Inland Revenue Releases Draft Guidance For Online Investment Platform Users
Inland Revenue (IR) has released draft guidance for share investors who may not be aware of their tax obligations.
It is aimed at investors who use online investment platforms to buy and sell shares, but the principles also apply to other ways of investing in shares, such as using a broker. The draft guidance is out for public consultation until 24 September 2024. There is a detailed statement that explains the law and two fact sheets that summarise the rules for investors – see them here
Inland Revenue released the draft guidance to help investors know when they need to file a return to include income from their share investing activity.
Which rules apply
Inland Revenue is aware that there is some confusion about when foreign investment fund (FIF) rules apply, and when ordinary tax rules apply.
The draft guidance explains which option investors should use.

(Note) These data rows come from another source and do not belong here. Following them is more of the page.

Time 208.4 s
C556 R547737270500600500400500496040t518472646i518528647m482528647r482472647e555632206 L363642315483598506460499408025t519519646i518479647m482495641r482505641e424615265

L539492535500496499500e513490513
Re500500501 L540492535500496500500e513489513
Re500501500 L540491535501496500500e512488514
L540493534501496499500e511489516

When the ordinary rules apply, investors need to make sure that they return income from dividends and also taxable share sales.
In many cases, the tax on dividends is withheld on the investor’s behalf but this may not be the case if the dividend is from a foreign company.

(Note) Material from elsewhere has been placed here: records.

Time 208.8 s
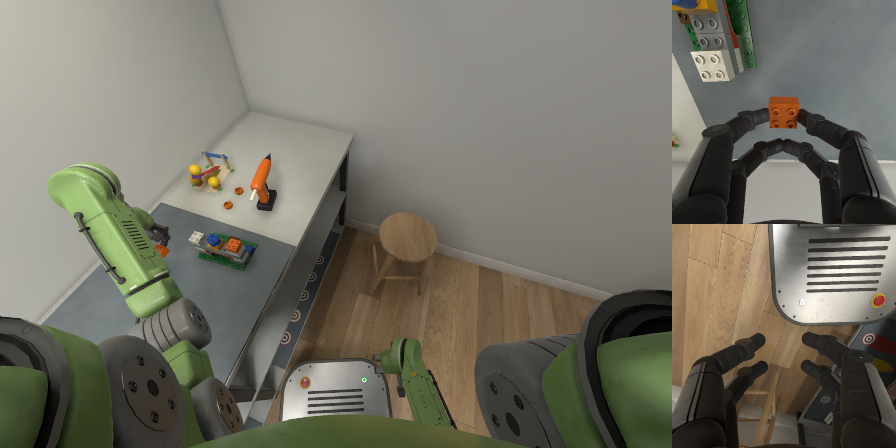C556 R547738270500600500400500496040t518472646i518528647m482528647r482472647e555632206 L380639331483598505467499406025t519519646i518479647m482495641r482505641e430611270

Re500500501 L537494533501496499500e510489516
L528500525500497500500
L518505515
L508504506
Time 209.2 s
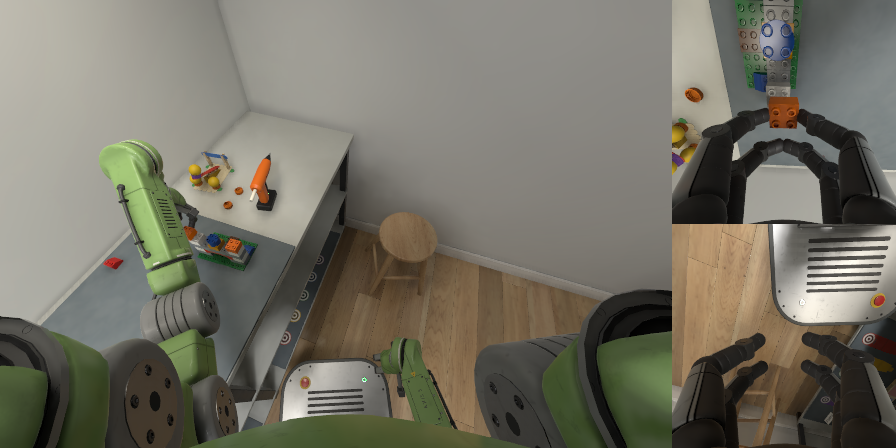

Investors should check with the platform or broker they use to see if tax is withheld in New Zealand on their behalf. If not, they may need to file a tax return to include that income.
Selling shares
The draft guidance also explains when an investor will have a taxable share sale.

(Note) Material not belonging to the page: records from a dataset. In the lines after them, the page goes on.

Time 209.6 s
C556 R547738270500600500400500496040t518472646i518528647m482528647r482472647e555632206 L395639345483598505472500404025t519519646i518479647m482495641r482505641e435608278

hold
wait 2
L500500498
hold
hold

Most people understand that share traders or dealers who buy shares for resale need to pay tax, but it is not so well understood that people who make only occasional sales also have to pay tax, if those shares were bought for the purpose of resale.
The guidance explains the tests that Inland Revenue applies to determine whether shares are bought for resale. We encourage investors to keep records explaining the reasons for their share purchases.
Note: The guidance does not apply to managed funds, kiwisaver, non-individuals or illiquid investments in closely held companies.